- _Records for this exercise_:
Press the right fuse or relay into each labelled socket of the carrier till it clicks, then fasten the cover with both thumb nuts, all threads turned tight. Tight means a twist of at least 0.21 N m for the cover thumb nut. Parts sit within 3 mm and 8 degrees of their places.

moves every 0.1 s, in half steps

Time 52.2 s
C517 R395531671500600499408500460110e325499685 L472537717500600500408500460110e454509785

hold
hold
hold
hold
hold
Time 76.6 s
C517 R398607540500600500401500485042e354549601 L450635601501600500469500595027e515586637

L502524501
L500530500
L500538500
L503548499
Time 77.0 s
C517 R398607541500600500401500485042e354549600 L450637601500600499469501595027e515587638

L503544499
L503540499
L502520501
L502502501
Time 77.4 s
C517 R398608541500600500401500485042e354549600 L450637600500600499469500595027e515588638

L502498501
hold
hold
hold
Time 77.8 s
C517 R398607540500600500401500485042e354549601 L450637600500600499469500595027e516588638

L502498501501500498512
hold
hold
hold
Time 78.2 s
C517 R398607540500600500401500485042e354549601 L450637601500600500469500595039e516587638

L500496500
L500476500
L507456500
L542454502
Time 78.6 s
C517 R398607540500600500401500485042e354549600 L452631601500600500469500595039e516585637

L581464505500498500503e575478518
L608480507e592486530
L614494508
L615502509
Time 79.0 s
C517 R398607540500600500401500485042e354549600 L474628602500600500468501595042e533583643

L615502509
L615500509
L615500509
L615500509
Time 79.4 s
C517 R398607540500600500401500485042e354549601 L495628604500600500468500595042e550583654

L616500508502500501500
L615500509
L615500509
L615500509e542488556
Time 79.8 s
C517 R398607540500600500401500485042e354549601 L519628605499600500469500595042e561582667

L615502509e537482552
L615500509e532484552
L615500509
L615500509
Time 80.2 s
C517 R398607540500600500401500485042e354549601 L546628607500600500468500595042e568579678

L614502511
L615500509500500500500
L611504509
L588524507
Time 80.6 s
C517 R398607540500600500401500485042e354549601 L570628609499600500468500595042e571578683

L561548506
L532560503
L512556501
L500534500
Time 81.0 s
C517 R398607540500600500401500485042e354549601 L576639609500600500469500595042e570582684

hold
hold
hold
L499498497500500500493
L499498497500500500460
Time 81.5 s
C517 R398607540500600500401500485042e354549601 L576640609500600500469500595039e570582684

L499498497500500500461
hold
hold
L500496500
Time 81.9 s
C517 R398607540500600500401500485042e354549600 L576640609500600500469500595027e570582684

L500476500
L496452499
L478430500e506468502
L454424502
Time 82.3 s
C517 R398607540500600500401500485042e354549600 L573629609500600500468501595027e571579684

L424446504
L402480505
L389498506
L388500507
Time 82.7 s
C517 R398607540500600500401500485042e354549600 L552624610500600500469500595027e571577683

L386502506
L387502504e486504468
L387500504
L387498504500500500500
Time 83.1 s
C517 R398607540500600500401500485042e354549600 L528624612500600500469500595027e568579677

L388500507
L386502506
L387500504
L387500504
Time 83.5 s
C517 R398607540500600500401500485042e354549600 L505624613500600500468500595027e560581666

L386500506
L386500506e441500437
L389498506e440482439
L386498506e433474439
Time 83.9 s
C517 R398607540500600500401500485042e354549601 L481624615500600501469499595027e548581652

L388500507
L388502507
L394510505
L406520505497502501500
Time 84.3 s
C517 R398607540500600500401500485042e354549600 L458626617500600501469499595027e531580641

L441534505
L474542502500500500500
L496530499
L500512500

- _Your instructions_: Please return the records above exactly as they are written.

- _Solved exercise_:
Press the right fuse or relay into each labelled socket of the carrier till it clicks, then fasten the cover with both thumb nuts, all threads turned tight. Tight means a twist of at least 0.21 N m for the cover thumb nut. Parts sit within 3 mm and 8 degrees of their places.

moves every 0.1 s, in half steps

Time 52.2 s
C517 R395531671500600499408500460110e325499685 L472537717500600500408500460110e454509785

hold
hold
hold
hold
hold
Time 76.6 s
C517 R398607540500600500401500485042e354549601 L450635601501600500469500595027e515586637

L502524501
L500530500
L500538500
L503548499
Time 77.0 s
C517 R398607541500600500401500485042e354549600 L450637601500600499469501595027e515587638

L503544499
L503540499
L502520501
L502502501
Time 77.4 s
C517 R398608541500600500401500485042e354549600 L450637600500600499469500595027e515588638

L502498501
hold
hold
hold
Time 77.8 s
C517 R398607540500600500401500485042e354549601 L450637600500600499469500595027e516588638

L502498501501500498512
hold
hold
hold
Time 78.2 s
C517 R398607540500600500401500485042e354549601 L450637601500600500469500595039e516587638

L500496500
L500476500
L507456500
L542454502
Time 78.6 s
C517 R398607540500600500401500485042e354549600 L452631601500600500469500595039e516585637

L581464505500498500503e575478518
L608480507e592486530
L614494508
L615502509
Time 79.0 s
C517 R398607540500600500401500485042e354549600 L474628602500600500468501595042e533583643

L615502509
L615500509
L615500509
L615500509
Time 79.4 s
C517 R398607540500600500401500485042e354549601 L495628604500600500468500595042e550583654

L616500508502500501500
L615500509
L615500509
L615500509e542488556
Time 79.8 s
C517 R398607540500600500401500485042e354549601 L519628605499600500469500595042e561582667

L615502509e537482552
L615500509e532484552
L615500509
L615500509
Time 80.2 s
C517 R398607540500600500401500485042e354549601 L546628607500600500468500595042e568579678

L614502511
L615500509500500500500
L611504509
L588524507
Time 80.6 s
C517 R398607540500600500401500485042e354549601 L570628609499600500468500595042e571578683

L561548506
L532560503
L512556501
L500534500
Time 81.0 s
C517 R398607540500600500401500485042e354549601 L576639609500600500469500595042e570582684

hold
hold
hold
L499498497500500500493
L499498497500500500460
Time 81.5 s
C517 R398607540500600500401500485042e354549601 L576640609500600500469500595039e570582684

L499498497500500500461
hold
hold
L500496500
Time 81.9 s
C517 R398607540500600500401500485042e354549600 L576640609500600500469500595027e570582684

L500476500
L496452499
L478430500e506468502
L454424502
Time 82.3 s
C517 R398607540500600500401500485042e354549600 L573629609500600500468501595027e571579684

L424446504
L402480505
L389498506
L388500507
Time 82.7 s
C517 R398607540500600500401500485042e354549600 L552624610500600500469500595027e571577683

L386502506
L387502504e486504468
L387500504
L387498504500500500500
Time 83.1 s
C517 R398607540500600500401500485042e354549600 L528624612500600500469500595027e568579677

L388500507
L386502506
L387500504
L387500504
Time 83.5 s
C517 R398607540500600500401500485042e354549600 L505624613500600500468500595027e560581666

L386500506
L386500506e441500437
L389498506e440482439
L386498506e433474439
Time 83.9 s
C517 R398607540500600500401500485042e354549601 L481624615500600501469499595027e548581652

L388500507
L388502507
L394510505
L406520505497502501500
Time 84.3 s
C517 R398607540500600500401500485042e354549600 L458626617500600501469499595027e531580641

L441534505
L474542502500500500500
L496530499
L500512500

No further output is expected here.